South African Police Disperses 3,000 miners
The South African police, on Tuesday, used stun grenades and rubber bullets to disperse a mass of three thousand violent miners. The demonstrators “carrying dangerous weapons, such as knobkerries and sticks, blocked the road and were threatening to remove non-striking workers at the shaft,” said the police. The incident took place at Anglo American Platinum’s Khuseleka 1 facility in the North western part of South Africa.

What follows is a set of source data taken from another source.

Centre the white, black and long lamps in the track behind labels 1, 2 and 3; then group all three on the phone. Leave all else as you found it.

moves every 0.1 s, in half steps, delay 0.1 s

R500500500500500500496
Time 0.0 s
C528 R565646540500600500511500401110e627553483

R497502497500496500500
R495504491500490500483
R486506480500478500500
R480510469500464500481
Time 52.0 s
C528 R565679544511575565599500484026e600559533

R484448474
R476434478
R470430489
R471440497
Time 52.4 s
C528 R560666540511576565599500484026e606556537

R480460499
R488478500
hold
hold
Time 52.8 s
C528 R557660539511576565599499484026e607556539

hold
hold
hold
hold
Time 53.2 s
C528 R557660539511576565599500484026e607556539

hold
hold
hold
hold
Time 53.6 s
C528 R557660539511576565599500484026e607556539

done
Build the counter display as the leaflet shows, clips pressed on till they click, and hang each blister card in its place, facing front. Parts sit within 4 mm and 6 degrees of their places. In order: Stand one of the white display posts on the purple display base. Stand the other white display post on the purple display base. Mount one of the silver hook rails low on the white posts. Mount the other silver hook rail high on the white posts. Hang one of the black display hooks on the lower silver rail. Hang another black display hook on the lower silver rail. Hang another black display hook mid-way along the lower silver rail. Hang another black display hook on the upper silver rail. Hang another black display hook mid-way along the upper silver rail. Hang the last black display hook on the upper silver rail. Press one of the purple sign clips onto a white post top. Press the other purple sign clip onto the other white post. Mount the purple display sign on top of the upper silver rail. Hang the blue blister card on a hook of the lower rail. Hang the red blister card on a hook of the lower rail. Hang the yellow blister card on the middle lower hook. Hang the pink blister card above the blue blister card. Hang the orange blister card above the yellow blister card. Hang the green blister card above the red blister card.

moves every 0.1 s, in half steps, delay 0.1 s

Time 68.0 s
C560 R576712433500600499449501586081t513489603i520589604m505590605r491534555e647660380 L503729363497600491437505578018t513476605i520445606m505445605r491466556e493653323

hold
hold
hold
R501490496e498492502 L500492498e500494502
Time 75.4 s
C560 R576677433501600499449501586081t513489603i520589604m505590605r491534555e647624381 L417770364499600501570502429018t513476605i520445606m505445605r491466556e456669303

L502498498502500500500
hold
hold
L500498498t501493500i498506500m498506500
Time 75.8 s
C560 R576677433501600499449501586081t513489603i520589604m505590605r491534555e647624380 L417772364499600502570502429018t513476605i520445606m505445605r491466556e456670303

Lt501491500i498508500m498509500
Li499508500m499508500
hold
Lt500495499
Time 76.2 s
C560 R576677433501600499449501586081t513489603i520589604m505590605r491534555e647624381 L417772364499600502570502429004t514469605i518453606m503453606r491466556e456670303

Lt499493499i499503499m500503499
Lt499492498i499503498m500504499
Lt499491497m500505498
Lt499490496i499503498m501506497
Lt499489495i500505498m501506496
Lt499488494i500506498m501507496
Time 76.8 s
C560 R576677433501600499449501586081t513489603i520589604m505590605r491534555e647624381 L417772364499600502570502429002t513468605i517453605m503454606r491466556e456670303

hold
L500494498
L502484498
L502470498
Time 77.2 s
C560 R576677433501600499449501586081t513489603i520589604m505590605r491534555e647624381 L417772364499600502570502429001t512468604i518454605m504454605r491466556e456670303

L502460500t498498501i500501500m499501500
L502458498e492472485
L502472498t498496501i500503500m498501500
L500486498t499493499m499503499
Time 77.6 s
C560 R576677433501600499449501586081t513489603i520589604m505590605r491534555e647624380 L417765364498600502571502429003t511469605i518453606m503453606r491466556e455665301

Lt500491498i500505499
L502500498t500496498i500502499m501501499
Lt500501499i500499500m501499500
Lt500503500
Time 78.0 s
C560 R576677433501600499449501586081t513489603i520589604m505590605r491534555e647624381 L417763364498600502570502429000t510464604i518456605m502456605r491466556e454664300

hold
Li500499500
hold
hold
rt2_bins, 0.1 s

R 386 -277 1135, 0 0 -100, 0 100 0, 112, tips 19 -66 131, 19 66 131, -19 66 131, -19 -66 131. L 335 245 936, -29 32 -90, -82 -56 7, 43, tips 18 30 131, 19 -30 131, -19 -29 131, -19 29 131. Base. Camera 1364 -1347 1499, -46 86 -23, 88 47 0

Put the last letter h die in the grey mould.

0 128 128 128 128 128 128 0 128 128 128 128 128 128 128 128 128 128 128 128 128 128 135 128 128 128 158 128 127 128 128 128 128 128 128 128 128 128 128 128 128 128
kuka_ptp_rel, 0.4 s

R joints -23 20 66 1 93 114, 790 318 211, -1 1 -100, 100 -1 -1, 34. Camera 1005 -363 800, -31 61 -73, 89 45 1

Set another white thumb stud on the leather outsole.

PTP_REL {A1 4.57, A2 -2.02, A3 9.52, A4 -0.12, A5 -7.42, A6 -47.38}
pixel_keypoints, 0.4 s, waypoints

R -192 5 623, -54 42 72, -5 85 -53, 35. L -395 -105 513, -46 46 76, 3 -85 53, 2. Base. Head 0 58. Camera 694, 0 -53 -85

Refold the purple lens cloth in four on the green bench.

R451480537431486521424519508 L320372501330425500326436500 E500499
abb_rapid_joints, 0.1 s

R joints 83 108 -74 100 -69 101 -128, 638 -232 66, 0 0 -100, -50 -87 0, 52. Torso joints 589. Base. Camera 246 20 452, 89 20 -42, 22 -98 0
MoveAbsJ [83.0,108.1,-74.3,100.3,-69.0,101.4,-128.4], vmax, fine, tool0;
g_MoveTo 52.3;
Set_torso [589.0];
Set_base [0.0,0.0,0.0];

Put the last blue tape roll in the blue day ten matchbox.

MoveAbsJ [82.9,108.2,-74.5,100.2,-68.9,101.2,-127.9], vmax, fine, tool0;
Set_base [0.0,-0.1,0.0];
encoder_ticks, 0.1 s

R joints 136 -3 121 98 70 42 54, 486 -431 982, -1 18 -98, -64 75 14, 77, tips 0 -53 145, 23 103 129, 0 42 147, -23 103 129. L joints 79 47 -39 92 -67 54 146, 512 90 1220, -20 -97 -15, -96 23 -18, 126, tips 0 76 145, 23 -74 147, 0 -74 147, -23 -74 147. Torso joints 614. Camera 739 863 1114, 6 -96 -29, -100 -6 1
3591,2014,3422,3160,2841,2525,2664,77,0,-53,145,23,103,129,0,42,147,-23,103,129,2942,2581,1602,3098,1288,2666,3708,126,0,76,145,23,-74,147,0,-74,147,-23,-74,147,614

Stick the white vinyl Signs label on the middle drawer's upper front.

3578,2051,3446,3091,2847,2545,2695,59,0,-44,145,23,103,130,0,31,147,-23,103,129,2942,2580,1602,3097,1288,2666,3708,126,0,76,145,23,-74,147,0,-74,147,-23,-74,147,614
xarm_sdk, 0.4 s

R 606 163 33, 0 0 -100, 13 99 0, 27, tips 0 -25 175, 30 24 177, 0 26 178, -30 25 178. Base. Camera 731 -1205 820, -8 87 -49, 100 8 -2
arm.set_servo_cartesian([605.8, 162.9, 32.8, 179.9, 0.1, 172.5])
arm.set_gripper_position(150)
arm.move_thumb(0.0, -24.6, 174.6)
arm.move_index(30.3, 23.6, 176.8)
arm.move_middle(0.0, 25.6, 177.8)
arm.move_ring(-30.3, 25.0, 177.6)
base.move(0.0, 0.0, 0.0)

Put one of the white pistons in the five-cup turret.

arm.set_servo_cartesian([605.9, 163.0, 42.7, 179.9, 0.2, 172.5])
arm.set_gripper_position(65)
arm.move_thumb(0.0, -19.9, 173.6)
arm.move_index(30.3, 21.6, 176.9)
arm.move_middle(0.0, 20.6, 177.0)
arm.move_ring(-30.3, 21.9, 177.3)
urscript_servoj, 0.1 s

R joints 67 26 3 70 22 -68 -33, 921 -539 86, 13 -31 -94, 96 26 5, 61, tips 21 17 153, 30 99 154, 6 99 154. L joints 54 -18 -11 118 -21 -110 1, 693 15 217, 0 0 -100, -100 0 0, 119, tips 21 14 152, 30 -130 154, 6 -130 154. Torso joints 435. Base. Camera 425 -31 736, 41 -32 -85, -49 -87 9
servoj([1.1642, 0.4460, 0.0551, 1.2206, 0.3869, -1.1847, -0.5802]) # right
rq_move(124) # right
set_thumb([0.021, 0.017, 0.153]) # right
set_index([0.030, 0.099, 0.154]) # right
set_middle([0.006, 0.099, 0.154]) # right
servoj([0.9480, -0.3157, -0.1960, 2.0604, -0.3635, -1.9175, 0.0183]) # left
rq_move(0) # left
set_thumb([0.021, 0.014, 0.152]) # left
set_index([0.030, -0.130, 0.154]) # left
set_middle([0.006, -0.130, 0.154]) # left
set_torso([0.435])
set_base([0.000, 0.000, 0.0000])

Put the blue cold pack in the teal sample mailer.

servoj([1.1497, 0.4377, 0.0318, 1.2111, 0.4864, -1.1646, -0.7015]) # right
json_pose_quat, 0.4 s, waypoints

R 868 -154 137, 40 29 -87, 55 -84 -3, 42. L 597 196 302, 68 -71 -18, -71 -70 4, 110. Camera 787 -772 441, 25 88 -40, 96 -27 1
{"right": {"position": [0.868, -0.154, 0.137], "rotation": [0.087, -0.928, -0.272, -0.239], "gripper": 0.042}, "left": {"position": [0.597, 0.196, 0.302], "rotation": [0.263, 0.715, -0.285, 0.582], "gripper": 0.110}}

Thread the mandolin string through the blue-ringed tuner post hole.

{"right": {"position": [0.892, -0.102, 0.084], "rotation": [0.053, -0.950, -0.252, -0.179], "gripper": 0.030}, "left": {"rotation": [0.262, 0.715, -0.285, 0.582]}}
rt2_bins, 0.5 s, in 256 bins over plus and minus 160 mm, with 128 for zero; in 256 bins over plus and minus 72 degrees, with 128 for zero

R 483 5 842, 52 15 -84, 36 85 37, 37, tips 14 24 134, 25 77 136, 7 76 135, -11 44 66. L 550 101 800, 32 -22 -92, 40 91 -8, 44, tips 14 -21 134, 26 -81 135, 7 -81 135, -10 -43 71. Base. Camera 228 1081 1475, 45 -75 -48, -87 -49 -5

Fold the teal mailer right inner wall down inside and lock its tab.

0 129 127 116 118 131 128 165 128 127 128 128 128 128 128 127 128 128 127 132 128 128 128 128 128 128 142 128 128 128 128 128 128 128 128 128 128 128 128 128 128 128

It is the first major conflict with dozens of workers killed by the rival unions and the police and is now in its second week. Two protestors aged 52 and 47 were arrested and charged with public violence. Around 80,000 members of the radical Association of Mineworkers and Construction Union (AMCU) put down their tools on January 23 calling for a minimum monthly wage of 12,500-rand ($1,100), almost double their current pay. Last Thursday, the union rejected a three-year deal from Anglo American Platinum, Impala Platinum and Lonmin that offered a roughly seven percent annual increase. AMCU threatened that the strike would go on for a month if no agreement was reached.
“The wage increases demanded by AMCU are unaffordable by industry and will push more of industry into loss-making territory,” said South African Chamber of Mines economist Roger Baxter. The strikes are costing Africa’s largest economy $36 million a day in lost production, he told a continental mining conference in Cape Town. The Mining Minister Susan Shabangu said in a statement that peace and stability had been restored adding that the “developments debunk the myth that labor laws in South Africa lack flexibility and are only created to protect workers”.
The Khuseleka mine is a large open pit mine located in Rustenburg. It represents one of the largest platinum reserves in South Africa having estimated reserves of 10.2 million oz. of platinum.